Now that our dependencies are configured, it's time to install OpenFISMA itself.
OpenFISMA installation Window

  1. Navigate to http://localhost
  2. Fill out the missing information
    • Database Username = application account name
    • Database Password = application account password
    • Database Name = openfisma
    • Admin(Root) Pwd = password for the super user log in to OpenFISMA
  3. Click next a few times to complete the installation.
  4. Log in using the Admin(Root) Pwd you gave during the installation.

Configure OpenFISMA

General Configuration

OpenFISMA is highly configurable out of the box to support a wide range of needs. This section will cover some of the basic configuration items.

To access the general configuration page, login as an administrator.
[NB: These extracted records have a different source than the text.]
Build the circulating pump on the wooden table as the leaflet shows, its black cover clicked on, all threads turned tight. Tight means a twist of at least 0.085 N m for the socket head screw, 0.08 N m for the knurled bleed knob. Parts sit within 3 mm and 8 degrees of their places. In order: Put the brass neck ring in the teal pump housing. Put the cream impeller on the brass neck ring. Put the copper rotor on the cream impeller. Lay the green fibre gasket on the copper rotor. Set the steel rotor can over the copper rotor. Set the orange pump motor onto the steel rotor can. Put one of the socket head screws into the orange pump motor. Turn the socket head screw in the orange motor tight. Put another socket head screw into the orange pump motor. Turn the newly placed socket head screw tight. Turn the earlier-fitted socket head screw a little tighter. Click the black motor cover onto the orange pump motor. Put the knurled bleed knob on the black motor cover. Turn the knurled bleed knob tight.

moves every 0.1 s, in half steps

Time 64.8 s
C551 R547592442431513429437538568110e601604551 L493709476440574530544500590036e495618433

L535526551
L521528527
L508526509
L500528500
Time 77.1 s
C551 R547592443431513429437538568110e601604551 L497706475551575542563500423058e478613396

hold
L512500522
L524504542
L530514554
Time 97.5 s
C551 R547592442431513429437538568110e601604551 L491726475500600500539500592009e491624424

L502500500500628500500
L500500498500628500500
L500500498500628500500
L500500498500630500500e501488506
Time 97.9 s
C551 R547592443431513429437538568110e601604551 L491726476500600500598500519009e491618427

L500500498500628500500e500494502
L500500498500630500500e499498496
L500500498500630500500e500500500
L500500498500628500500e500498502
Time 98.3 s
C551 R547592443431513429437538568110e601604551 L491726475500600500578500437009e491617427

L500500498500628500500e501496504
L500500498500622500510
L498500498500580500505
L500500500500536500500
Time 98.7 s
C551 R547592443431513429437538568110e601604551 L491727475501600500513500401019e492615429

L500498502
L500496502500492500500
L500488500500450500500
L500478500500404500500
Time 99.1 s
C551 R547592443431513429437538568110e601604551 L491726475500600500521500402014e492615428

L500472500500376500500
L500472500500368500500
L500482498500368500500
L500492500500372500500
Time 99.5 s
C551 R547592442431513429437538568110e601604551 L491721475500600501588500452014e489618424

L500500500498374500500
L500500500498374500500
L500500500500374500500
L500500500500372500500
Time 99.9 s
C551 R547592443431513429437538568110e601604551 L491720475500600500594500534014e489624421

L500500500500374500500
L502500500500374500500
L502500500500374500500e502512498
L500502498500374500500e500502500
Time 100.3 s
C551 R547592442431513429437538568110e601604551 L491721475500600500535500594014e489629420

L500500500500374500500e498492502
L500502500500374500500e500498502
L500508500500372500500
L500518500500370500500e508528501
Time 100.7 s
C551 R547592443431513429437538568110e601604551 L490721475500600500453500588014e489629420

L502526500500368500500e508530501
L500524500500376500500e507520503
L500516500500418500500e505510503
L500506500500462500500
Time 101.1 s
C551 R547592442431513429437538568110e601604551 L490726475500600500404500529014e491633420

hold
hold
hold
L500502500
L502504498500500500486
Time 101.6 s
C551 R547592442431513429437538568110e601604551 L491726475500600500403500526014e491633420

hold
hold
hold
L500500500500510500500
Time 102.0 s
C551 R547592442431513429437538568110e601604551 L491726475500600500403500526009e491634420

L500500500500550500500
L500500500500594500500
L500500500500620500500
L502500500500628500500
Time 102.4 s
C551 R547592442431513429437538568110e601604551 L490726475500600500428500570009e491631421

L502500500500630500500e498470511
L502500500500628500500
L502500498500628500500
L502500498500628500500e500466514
Under the "Administration" menu, select "Configuration". You can set the following items on the general configuration page:

  • System Name: When the application displays messages or sends e-mails to users, it will refer to itself using this name.
  • Inactive Account Expiration: How many days it takes for an inactive account to expire
  • Session Timeout: How many minutes of inactivty are allowed before a user is automatically logged out.
  • Authentication Method: OpenFISMA can authenticate against an Active Directory (LDAP) or using its built-in database authentication module.
  • Rules Of Behavior Period: How often users need to review the Rules of Behavior. OpenFISMA will require users to read and accept the ROB periodically. This process is logged so that subsequent audits can determine when a particular user last accepted the ROB.
  • Warning Banner: The system use notification which is displayed on the login screen.
  • Rules of Behavior: The text of the Rules of Behavior. OpenFISMA will periodically require users to read and accept the ROB periodically. This process is logged so that subsequent audits can determine when a particular user last accepted the ROB.
  • Privacy Policy: The text of the privacy policy. OpenFISMA makes the privacy policy available to all users as a link in the footer of each page.
  • Technical Contact Information: The name, phone number, and e-mail address of the technical contact for your OpenFISMA implementation. When an error occurs, OpenFISMA will display this information to the user in order to help them get support from their administrator.
  • Notification Policies: Parameters for how e-mail notifications are sent to users.
  • Password Policies: OpenFISMA has a rich set of configurable password policies. You can specify parameters such as required password complexity, account lockout policies, and password expiration policies.

Administration Menu

Under the Administration menu, you can also create and modify the following data:

  • Finding Sources
  • Networks
  • Products
  • Roles
  • Organization
  • Systems
  • Users

See the Terminology page for details on what these items mean.